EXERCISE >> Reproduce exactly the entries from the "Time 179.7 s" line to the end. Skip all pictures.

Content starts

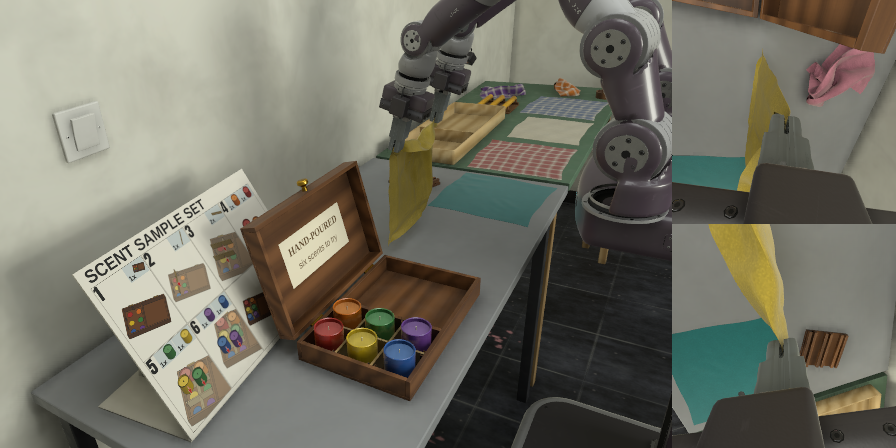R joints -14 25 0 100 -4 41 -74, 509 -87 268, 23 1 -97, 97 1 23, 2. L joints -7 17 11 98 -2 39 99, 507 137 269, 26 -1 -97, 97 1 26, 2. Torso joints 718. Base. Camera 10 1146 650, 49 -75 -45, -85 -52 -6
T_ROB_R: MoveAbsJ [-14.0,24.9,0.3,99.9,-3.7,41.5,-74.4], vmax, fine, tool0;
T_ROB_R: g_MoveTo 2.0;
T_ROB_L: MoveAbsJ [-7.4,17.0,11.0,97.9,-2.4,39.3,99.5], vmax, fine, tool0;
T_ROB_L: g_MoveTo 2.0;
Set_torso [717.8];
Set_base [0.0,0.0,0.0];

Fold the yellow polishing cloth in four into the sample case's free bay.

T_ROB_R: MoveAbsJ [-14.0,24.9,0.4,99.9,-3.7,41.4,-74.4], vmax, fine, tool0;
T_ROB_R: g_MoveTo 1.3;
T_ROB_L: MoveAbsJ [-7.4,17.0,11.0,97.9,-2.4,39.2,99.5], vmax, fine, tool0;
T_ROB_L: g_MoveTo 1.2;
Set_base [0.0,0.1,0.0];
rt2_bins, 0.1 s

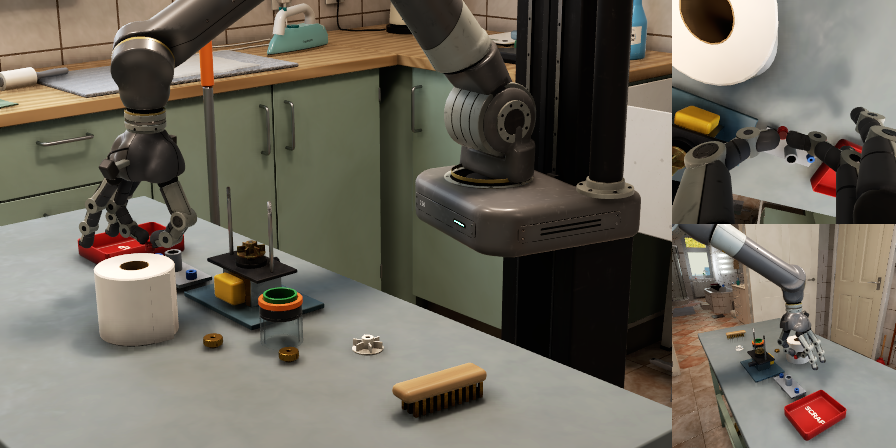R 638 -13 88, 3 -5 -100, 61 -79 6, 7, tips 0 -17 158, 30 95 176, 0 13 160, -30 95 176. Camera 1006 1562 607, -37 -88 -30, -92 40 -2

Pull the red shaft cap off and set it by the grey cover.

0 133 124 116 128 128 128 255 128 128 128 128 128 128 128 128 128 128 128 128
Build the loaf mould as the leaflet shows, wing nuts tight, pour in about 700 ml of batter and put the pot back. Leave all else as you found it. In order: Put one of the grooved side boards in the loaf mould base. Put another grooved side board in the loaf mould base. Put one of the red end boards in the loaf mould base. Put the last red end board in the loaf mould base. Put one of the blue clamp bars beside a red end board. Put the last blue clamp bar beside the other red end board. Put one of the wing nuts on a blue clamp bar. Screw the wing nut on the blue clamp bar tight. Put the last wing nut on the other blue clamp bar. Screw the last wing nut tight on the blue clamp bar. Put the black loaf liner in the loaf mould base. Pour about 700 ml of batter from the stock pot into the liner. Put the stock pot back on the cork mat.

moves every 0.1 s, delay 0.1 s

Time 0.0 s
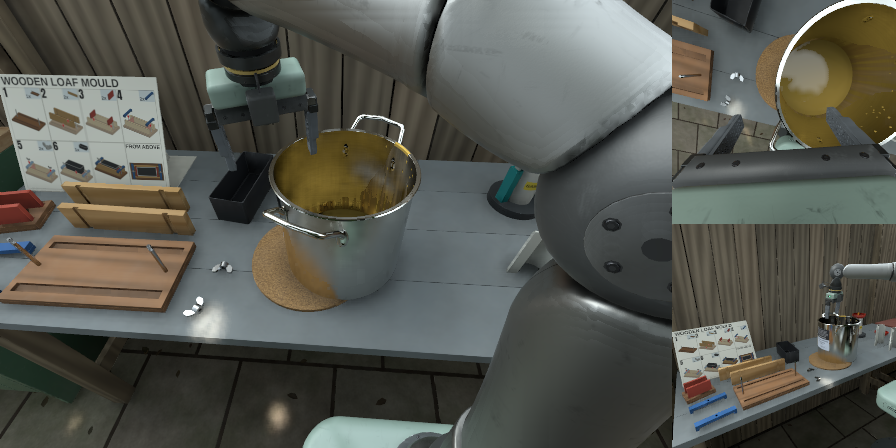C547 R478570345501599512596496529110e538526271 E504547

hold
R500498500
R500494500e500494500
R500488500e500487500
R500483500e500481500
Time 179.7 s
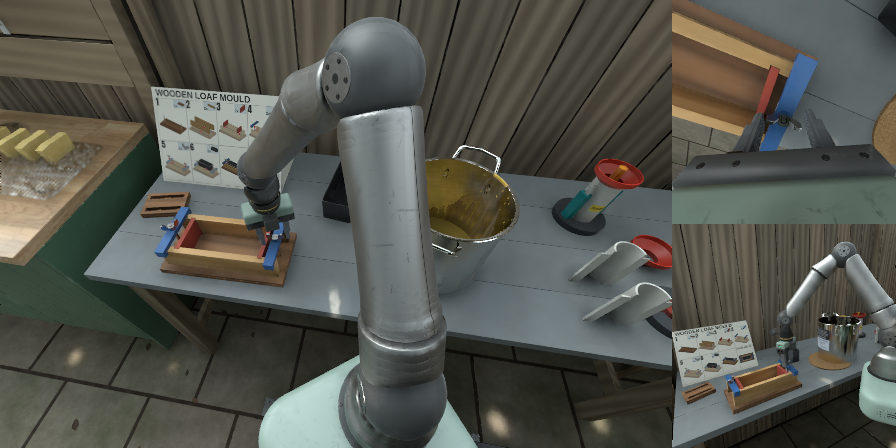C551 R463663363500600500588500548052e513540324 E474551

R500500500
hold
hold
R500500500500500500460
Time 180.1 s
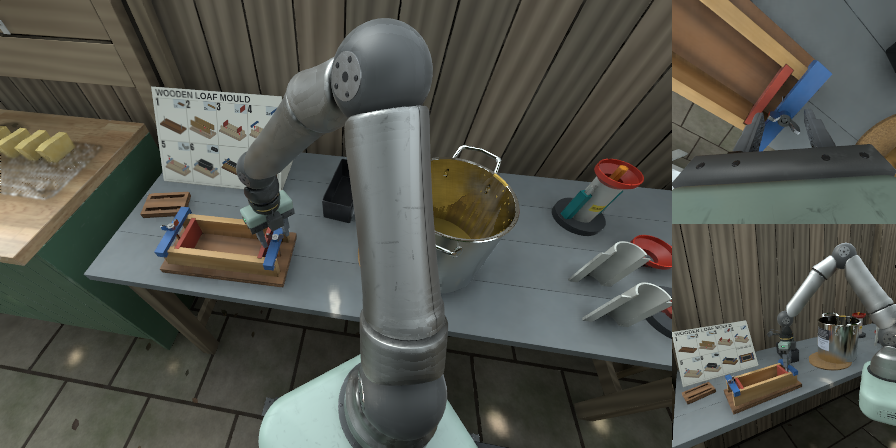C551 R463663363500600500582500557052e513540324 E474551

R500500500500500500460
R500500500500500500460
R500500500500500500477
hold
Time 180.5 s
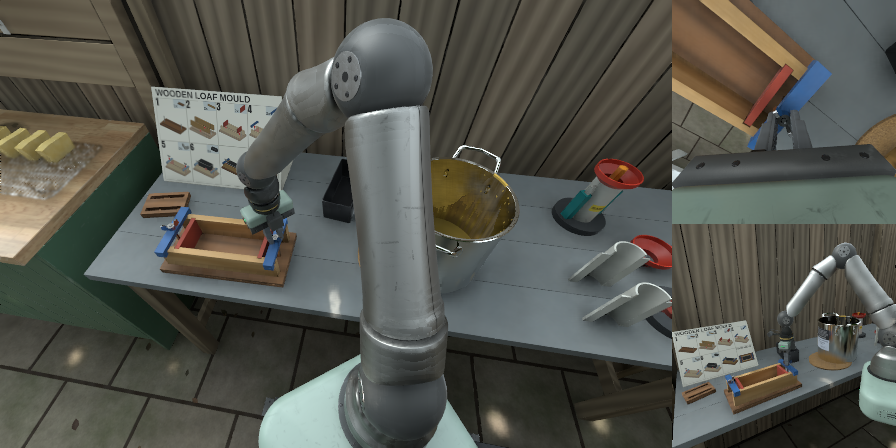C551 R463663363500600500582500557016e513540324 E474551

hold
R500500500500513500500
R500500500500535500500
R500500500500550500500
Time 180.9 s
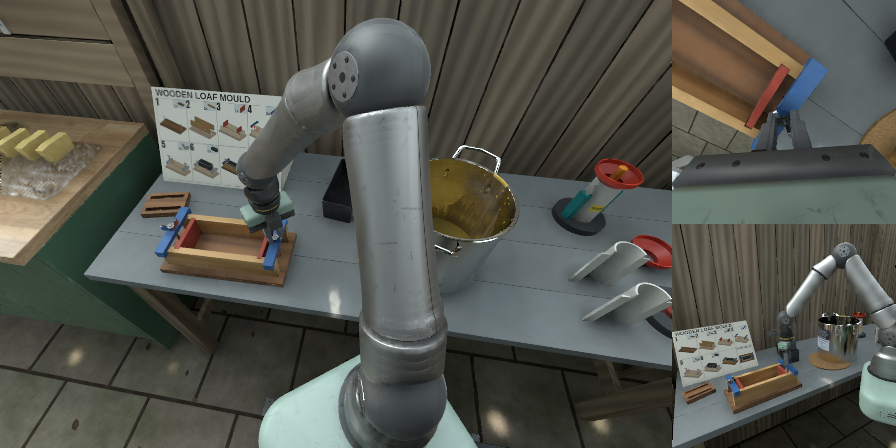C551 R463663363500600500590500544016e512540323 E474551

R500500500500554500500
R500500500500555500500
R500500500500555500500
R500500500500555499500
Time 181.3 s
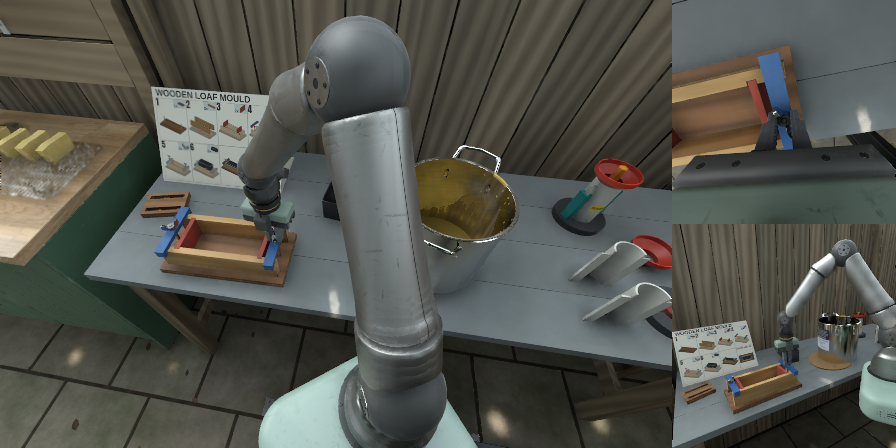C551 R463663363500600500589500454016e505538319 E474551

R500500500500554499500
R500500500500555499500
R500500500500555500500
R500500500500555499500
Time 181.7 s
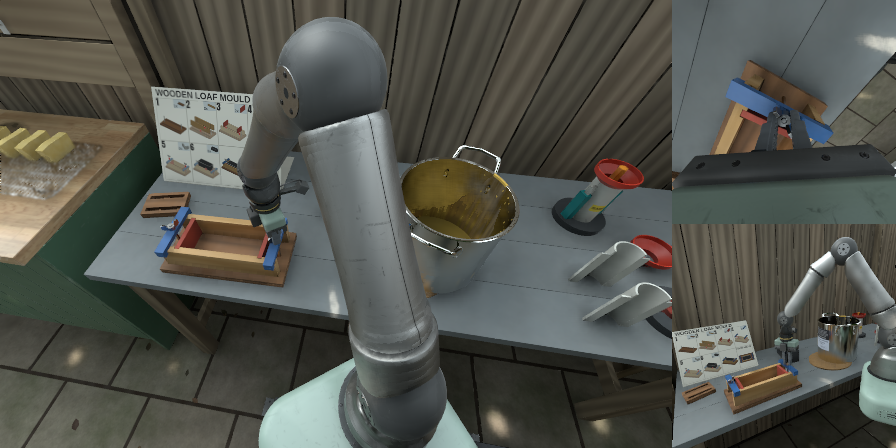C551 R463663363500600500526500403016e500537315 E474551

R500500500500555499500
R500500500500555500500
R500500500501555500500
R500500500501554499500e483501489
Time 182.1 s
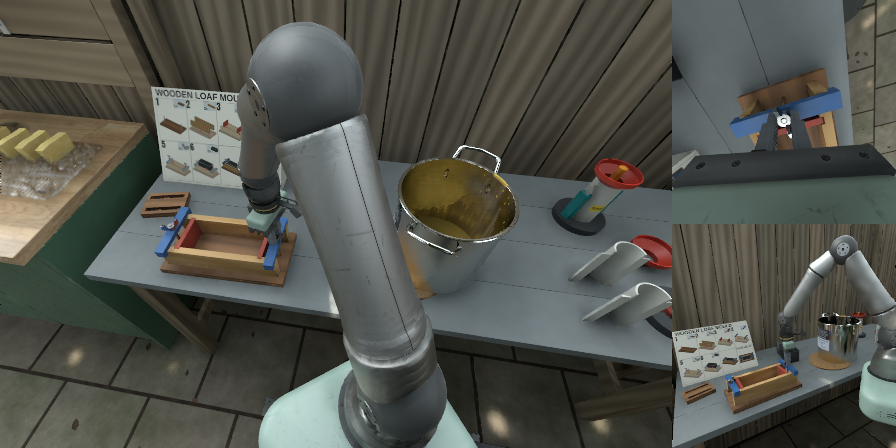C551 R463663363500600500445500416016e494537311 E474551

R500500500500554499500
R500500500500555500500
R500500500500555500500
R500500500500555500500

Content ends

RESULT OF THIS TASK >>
Time 179.7 s
C551 R463663363500600500588500548052e513540324 E474551

R500500500
hold
hold
R500500500500500500460
Time 180.1 s
C551 R463663363500600500582500557052e513540324 E474551

R500500500500500500460
R500500500500500500460
R500500500500500500477
hold
Time 180.5 s
C551 R463663363500600500582500557016e513540324 E474551

hold
R500500500500513500500
R500500500500535500500
R500500500500550500500
Time 180.9 s
C551 R463663363500600500590500544016e512540323 E474551

R500500500500554500500
R500500500500555500500
R500500500500555500500
R500500500500555499500
Time 181.3 s
C551 R463663363500600500589500454016e505538319 E474551

R500500500500554499500
R500500500500555499500
R500500500500555500500
R500500500500555499500
Time 181.7 s
C551 R463663363500600500526500403016e500537315 E474551

R500500500500555499500
R500500500500555500500
R500500500501555500500
R500500500501554499500e483501489
Time 182.1 s
C551 R463663363500600500445500416016e494537311 E474551

R500500500500554499500
R500500500500555500500
R500500500500555500500
R500500500500555500500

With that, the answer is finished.